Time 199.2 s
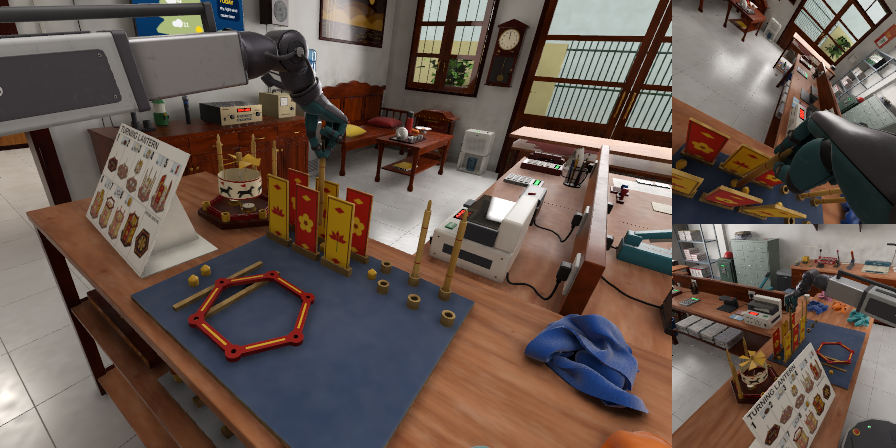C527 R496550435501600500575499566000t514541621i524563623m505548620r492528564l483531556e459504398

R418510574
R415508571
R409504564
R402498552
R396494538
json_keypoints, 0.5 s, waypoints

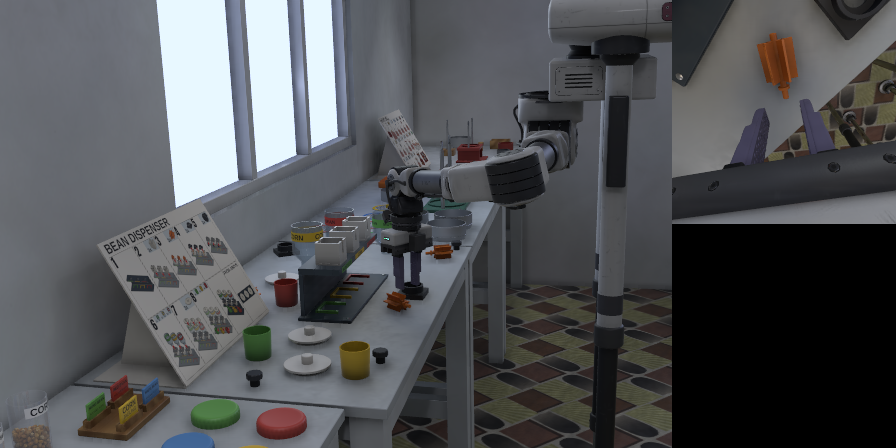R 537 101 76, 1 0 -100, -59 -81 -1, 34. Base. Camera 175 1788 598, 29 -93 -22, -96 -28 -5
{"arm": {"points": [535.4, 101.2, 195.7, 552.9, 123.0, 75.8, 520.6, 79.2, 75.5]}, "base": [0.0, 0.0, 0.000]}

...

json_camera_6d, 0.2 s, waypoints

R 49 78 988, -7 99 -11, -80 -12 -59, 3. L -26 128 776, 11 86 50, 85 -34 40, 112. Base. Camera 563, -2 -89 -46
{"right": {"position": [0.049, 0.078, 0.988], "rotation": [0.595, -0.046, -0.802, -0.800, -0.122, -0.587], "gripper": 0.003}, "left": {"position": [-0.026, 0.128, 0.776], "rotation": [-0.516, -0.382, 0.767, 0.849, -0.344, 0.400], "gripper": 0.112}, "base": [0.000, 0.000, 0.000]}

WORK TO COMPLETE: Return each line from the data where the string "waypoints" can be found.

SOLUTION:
json_keypoints, 0.5 s, waypoints
json_camera_6d, 0.2 s, waypoints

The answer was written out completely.